Steen Bo Frandsen (University of Southern Denmark) – The Danish-German border: Historical Rights, National Self-determination and Minorities

More than half a century after the end of one of the first violent national border conflicts the Danish-German disagreement over the region of Schlewig returned to the agenda of international politics. Although Denmark had been neutral throughout the Great War the border question was brought into the peace negotiations in Paris. In the end this international framework produced a stable solution. Two plebiscites were held to establish a new dividing line. The border of 1920 still exists today.

In the process the arguments of historical rights lost much of their old strength. On the Danish side there was a growing consciousness that the principle of national self-determination could function as a means to win back at least the Danish part of the lost region. The paper will discuss this process and analyse how the border was actually drawn.
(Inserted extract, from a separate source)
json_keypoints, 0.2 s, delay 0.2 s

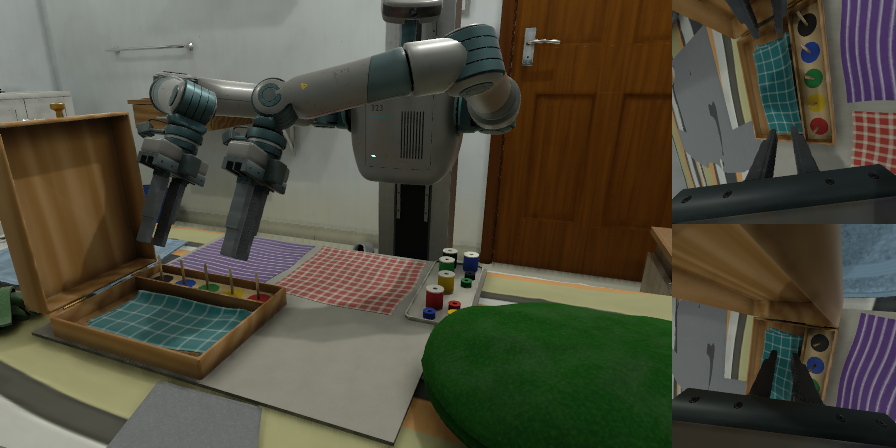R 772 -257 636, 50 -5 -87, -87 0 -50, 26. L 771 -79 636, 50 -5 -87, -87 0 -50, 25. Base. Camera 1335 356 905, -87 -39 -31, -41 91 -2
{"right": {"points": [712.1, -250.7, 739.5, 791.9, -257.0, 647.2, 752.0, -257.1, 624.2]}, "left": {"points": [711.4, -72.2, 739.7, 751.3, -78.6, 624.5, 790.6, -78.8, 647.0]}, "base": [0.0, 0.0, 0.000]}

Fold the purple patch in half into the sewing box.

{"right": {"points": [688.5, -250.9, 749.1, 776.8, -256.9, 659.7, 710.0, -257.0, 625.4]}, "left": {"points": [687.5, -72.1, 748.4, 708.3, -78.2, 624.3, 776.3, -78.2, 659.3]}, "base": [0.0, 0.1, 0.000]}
Even if the plebiscites provided very clear results the voting mode of the two zones was not the same, and they did of course end up producing two national minorities. The plebiscites also clearly were set within a national context as the population could only vote for Denmark or Germany. They were given no alternative.

Border conflicts are generally positioned within national history narratives. They almost always tend to ignore the importance of international politics and strategic issues. A link between regional or local dimensions and the international level is important to stress – also in order to make a critical discussion of principles like national self-determination possible.

Charlotte Alston (Northumbria University) – Representing Russia’s rights at and around the Paris Peace Conference

Ivan Sablin (University of Heidelberg) – The Wilsonian Moment in Siberia and the Far East: Buryat-Mongols and Koreans between the Paris Peace Conference and the Comintern, 1919–1920

The Russian–Soviet imperial transformation can be understood in terms of three consecutive albeit overlapping processes and with the help of three theoretical approaches. Ilya Gerasimov’s application of the concept of the imperial revolution to Russia explained why nationalist activists overwhelmingly campaigned for autonomy rather than independence of their communities until late 1917–early 1918. Erez Manela’s metaphor of the “Wilsonian moment” highlighted the global spread of the idea of national sovereignty as a major element in a liberal post-imperial world order in 1918–1919. Prasenjit Duara’s concept of the new imperialism proved suitable for grasping the rising popularity of the Bolsheviks among nationalists since 1919, due to the former’s support of nationalism in exchange for political dependency and structural adjustments of the newly institutionalized communities. Employing the three approaches, the paper briefly outlines all three developments for the Buryat-Mongols and Koreans living in the former Russian Empire, explores the 1919 independence claims of a united Mongolia and of Korea in connection to the Paris Peace Conference, and discusses how the liberal post-imperial vision gave way to a more radical one centered on the Comintern. Direct appeals of Buryat-Mongol and Korean nationalists to Woodrow Wilson and the conference in early 1919, gave way to disillusionment with the Paris version of international liberalism and with the Russian anti-Bolsheviks, which together with the general radicalization of Korean and Buryat armed activists on site contributed to their rapprochement with the Bolsheviks and increased interest in the Comintern’s post-imperial (new imperial) project.